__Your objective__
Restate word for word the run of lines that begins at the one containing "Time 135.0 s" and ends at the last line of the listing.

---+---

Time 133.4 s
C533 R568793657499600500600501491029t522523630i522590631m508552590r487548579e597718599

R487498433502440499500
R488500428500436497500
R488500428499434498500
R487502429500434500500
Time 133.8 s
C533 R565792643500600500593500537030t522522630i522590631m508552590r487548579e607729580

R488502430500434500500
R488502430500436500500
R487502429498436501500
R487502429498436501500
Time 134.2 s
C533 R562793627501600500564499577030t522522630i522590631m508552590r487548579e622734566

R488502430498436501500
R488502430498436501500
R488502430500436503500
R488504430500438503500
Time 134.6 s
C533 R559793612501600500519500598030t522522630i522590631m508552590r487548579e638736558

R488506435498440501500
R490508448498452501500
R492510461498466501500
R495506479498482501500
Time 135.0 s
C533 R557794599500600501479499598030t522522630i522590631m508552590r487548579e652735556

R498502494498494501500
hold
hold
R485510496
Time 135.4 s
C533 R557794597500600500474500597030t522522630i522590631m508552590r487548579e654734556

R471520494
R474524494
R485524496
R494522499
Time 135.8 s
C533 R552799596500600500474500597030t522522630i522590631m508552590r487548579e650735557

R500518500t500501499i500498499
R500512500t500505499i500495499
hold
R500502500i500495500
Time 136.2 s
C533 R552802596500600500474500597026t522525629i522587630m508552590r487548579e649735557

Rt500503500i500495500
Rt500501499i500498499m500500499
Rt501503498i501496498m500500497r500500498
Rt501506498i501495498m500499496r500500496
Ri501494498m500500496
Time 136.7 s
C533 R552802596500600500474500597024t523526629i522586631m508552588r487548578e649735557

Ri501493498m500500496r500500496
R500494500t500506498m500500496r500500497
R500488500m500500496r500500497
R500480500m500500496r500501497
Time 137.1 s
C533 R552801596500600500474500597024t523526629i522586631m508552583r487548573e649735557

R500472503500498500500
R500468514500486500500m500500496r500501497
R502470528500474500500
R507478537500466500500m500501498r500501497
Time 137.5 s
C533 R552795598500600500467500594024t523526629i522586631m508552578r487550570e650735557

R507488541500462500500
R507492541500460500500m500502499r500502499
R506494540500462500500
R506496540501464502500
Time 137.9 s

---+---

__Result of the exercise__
Time 135.0 s
C533 R557794599500600501479499598030t522522630i522590631m508552590r487548579e652735556

R498502494498494501500
hold
hold
R485510496
Time 135.4 s
C533 R557794597500600500474500597030t522522630i522590631m508552590r487548579e654734556

R471520494
R474524494
R485524496
R494522499
Time 135.8 s
C533 R552799596500600500474500597030t522522630i522590631m508552590r487548579e650735557

R500518500t500501499i500498499
R500512500t500505499i500495499
hold
R500502500i500495500
Time 136.2 s
C533 R552802596500600500474500597026t522525629i522587630m508552590r487548579e649735557

Rt500503500i500495500
Rt500501499i500498499m500500499
Rt501503498i501496498m500500497r500500498
Rt501506498i501495498m500499496r500500496
Ri501494498m500500496
Time 136.7 s
C533 R552802596500600500474500597024t523526629i522586631m508552588r487548578e649735557

Ri501493498m500500496r500500496
R500494500t500506498m500500496r500500497
R500488500m500500496r500500497
R500480500m500500496r500501497
Time 137.1 s
C533 R552801596500600500474500597024t523526629i522586631m508552583r487548573e649735557

R500472503500498500500
R500468514500486500500m500500496r500501497
R502470528500474500500
R507478537500466500500m500501498r500501497
Time 137.5 s
C533 R552795598500600500467500594024t523526629i522586631m508552578r487550570e650735557

R507488541500462500500
R507492541500460500500m500502499r500502499
R506494540500462500500
R506496540501464502500
Time 137.9 s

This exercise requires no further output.